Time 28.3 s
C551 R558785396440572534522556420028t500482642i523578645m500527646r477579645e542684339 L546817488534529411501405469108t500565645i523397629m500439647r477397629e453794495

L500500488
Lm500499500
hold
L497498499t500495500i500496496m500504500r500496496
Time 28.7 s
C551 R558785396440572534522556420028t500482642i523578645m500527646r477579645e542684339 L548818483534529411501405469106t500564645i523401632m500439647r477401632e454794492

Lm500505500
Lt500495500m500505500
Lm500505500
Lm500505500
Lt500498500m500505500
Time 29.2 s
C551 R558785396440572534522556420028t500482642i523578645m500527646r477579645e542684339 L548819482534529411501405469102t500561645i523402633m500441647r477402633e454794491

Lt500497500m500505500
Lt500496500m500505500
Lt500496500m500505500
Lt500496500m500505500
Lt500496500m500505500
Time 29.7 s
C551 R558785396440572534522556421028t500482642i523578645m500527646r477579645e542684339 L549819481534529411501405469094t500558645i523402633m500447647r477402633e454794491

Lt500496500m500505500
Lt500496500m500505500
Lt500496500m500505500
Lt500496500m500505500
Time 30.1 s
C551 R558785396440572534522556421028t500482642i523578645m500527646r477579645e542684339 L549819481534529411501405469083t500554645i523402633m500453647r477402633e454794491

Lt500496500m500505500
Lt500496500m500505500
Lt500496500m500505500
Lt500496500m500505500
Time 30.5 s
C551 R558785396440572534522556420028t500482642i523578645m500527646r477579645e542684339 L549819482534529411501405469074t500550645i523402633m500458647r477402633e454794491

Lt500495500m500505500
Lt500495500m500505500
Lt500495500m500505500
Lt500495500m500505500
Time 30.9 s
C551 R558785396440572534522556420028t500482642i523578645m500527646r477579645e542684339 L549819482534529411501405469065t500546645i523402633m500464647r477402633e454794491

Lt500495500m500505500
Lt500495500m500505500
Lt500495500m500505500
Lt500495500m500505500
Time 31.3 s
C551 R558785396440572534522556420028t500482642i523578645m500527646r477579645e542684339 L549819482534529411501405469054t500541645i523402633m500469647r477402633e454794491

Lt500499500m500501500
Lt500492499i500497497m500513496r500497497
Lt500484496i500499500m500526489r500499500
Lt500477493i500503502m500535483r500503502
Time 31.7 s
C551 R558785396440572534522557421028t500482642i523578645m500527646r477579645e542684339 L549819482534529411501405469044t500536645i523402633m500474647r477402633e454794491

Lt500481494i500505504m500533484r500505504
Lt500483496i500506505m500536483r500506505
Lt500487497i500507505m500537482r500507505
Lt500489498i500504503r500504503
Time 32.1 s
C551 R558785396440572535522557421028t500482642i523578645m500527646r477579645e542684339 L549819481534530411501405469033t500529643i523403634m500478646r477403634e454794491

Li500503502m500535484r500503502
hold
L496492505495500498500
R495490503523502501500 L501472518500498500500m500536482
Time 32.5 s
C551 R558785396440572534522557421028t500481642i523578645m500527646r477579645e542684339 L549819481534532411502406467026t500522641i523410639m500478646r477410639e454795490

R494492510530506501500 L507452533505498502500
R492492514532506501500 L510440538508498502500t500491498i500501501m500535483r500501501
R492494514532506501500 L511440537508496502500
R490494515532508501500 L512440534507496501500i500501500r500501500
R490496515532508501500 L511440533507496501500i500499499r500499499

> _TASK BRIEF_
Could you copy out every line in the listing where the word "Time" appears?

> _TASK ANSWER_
Time 28.3 s
Time 28.7 s
Time 29.2 s
Time 29.7 s
Time 30.1 s
Time 30.5 s
Time 30.9 s
Time 31.3 s
Time 31.7 s
Time 32.1 s
Time 32.5 s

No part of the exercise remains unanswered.